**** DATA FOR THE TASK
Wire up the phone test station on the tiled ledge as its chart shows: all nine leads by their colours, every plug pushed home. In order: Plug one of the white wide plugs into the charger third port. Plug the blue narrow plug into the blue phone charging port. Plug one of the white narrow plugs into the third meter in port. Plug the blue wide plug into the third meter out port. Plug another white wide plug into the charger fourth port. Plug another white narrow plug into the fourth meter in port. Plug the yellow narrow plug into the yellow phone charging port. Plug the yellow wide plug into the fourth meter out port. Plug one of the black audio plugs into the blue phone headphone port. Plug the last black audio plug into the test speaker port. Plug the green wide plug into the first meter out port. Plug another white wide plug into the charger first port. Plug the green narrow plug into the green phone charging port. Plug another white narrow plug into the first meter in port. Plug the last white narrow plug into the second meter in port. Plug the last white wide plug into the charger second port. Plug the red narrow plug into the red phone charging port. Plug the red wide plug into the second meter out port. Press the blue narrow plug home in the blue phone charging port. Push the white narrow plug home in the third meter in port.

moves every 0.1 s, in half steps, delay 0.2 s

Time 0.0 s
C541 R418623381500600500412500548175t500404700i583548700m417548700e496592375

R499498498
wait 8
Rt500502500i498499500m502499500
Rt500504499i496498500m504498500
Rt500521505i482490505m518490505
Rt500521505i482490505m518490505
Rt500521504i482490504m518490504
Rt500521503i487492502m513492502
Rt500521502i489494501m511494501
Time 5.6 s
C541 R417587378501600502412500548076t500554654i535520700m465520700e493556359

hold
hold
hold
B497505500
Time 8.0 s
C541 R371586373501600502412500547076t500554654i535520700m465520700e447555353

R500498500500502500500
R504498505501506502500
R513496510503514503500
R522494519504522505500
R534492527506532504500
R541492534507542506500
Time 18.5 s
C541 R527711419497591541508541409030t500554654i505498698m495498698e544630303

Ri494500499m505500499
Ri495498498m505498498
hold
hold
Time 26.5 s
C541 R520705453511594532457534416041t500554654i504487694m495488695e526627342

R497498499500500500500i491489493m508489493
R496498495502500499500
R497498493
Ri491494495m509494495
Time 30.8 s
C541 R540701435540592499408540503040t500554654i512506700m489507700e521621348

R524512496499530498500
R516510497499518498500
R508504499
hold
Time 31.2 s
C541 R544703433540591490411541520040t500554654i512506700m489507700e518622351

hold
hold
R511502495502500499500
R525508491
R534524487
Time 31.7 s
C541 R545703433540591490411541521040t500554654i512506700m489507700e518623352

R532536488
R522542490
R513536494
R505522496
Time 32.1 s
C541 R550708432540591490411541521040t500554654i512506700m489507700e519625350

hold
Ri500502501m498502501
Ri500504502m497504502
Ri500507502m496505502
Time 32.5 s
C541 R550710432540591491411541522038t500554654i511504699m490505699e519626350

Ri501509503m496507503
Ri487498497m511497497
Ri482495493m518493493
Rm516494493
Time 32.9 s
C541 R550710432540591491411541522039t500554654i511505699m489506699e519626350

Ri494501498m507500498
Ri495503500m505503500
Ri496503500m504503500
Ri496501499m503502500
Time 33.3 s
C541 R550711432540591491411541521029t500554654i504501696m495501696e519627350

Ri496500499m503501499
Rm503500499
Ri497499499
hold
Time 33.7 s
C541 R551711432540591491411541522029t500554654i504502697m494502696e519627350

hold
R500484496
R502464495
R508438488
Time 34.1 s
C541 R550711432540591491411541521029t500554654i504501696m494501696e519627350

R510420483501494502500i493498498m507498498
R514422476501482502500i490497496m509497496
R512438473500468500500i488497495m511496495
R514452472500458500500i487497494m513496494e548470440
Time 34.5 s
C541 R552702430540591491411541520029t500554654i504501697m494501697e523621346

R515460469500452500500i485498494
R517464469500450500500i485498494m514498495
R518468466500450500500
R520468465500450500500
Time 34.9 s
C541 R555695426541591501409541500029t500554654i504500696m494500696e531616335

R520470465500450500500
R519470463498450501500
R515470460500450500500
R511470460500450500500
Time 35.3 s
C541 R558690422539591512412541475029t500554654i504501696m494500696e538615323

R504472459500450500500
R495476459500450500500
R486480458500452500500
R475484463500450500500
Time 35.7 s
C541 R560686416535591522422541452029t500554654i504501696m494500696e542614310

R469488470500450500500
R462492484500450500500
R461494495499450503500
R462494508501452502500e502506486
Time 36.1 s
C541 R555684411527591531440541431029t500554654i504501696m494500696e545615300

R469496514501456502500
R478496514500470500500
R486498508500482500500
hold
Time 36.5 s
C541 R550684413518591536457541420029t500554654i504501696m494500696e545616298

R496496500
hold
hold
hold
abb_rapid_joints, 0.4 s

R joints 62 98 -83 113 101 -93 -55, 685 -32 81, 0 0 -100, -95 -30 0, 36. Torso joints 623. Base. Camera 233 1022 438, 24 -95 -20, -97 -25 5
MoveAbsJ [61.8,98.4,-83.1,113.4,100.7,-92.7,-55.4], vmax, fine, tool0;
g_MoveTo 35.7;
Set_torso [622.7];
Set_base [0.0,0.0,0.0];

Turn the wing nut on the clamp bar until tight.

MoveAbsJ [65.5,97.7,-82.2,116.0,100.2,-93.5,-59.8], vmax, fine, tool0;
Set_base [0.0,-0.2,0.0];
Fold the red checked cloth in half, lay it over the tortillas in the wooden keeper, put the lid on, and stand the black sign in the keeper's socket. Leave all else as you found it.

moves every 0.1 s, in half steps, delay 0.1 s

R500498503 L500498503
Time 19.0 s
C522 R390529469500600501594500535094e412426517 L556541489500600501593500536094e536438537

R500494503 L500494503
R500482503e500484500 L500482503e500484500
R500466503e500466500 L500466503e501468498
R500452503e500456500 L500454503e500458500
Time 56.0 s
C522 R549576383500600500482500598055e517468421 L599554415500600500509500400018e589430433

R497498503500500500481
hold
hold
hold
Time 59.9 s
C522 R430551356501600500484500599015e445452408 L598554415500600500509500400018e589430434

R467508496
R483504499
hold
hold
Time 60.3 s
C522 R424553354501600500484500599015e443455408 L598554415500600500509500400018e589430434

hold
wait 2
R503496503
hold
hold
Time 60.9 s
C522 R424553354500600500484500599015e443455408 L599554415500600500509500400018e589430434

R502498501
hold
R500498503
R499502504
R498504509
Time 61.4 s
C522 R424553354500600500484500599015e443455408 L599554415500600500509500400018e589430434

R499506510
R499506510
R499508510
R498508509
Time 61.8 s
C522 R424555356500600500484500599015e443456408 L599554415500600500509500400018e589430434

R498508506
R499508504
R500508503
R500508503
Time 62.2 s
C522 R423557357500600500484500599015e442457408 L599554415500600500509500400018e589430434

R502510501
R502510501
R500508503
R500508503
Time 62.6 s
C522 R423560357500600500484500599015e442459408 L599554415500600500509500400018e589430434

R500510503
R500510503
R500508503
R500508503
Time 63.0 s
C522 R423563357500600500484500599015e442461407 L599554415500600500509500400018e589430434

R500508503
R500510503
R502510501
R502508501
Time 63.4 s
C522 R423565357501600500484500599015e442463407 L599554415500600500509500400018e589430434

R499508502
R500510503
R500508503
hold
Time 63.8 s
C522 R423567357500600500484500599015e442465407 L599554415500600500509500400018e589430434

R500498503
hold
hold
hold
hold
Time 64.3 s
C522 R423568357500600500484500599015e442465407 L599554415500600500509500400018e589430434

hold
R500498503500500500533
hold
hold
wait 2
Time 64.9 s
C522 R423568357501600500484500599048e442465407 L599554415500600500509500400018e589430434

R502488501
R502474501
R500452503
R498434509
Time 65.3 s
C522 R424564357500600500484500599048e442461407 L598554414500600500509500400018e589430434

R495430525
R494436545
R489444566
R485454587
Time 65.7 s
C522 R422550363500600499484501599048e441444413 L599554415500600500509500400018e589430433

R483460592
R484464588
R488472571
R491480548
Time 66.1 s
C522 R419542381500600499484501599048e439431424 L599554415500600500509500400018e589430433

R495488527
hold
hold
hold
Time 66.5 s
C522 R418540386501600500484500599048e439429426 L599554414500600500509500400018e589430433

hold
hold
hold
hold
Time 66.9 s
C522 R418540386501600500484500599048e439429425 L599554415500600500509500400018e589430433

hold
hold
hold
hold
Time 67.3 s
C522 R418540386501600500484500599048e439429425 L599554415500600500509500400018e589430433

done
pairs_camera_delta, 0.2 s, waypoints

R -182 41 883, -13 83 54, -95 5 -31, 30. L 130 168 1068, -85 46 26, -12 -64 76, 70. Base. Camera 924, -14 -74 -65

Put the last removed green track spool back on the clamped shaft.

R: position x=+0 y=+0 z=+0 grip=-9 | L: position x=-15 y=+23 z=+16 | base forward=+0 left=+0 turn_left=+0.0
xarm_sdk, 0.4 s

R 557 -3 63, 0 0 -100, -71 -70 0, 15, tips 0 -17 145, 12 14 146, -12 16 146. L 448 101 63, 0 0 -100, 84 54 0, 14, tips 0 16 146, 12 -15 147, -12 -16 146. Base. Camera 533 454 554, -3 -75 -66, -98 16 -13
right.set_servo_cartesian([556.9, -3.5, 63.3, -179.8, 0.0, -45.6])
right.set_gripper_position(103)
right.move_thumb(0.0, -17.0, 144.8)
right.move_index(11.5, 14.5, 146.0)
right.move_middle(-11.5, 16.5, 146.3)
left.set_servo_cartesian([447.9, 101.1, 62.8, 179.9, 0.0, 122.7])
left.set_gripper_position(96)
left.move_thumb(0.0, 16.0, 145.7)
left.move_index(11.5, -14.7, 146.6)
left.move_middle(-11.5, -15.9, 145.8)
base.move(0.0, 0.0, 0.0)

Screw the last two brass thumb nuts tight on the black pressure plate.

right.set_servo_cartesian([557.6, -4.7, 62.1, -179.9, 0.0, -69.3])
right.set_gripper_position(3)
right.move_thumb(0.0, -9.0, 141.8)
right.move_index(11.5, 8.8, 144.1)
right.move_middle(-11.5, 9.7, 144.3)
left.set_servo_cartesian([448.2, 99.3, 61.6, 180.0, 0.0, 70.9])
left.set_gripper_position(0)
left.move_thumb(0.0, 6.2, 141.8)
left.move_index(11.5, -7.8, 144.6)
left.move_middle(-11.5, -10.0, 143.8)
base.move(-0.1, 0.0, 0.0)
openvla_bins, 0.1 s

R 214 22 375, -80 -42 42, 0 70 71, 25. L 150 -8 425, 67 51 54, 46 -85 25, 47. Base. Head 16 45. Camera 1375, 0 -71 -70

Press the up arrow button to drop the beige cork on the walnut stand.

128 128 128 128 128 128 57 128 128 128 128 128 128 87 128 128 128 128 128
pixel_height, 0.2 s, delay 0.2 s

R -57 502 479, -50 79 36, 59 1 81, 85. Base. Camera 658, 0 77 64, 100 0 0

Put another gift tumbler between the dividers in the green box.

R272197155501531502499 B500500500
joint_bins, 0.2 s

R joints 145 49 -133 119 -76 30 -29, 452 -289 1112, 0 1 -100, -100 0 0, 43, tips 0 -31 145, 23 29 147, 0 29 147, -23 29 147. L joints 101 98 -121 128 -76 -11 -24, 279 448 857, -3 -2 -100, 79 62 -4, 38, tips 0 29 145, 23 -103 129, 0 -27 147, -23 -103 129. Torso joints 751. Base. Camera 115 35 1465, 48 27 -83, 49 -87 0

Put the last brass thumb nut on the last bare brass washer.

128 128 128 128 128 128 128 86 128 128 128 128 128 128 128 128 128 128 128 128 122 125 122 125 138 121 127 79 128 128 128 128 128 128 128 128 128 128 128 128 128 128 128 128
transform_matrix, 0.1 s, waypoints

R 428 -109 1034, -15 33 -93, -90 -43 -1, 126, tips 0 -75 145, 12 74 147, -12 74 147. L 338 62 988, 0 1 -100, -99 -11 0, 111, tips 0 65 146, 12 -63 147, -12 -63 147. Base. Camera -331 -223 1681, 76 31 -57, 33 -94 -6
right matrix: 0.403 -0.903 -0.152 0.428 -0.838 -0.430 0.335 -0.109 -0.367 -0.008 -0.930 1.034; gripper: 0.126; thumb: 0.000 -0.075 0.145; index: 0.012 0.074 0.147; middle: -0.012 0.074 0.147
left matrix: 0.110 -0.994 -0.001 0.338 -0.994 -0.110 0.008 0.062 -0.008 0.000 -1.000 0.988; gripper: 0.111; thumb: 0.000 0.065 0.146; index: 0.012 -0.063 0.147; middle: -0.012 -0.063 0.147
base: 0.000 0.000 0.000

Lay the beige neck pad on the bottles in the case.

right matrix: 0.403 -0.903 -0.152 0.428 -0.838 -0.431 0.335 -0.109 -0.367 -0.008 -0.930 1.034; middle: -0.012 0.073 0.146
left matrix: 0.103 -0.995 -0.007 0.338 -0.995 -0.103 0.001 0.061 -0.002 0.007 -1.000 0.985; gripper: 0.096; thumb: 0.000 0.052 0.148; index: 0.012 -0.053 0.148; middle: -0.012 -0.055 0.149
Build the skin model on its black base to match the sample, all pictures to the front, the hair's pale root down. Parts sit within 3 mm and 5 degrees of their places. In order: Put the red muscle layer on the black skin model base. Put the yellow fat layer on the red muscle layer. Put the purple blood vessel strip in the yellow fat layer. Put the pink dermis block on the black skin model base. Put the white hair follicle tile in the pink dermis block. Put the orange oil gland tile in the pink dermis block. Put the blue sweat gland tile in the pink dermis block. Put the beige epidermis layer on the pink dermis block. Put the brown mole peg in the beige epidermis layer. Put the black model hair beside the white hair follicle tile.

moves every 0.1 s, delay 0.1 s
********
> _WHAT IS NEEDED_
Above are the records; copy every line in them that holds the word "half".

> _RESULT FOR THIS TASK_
moves every 0.1 s, in half steps, delay 0.2 s
Fold the red checked cloth in half, lay it over the tortillas in the wooden keeper, put the lid on, and stand the black sign in the keeper's socket. Leave all else as you found it.
moves every 0.1 s, in half steps, delay 0.1 s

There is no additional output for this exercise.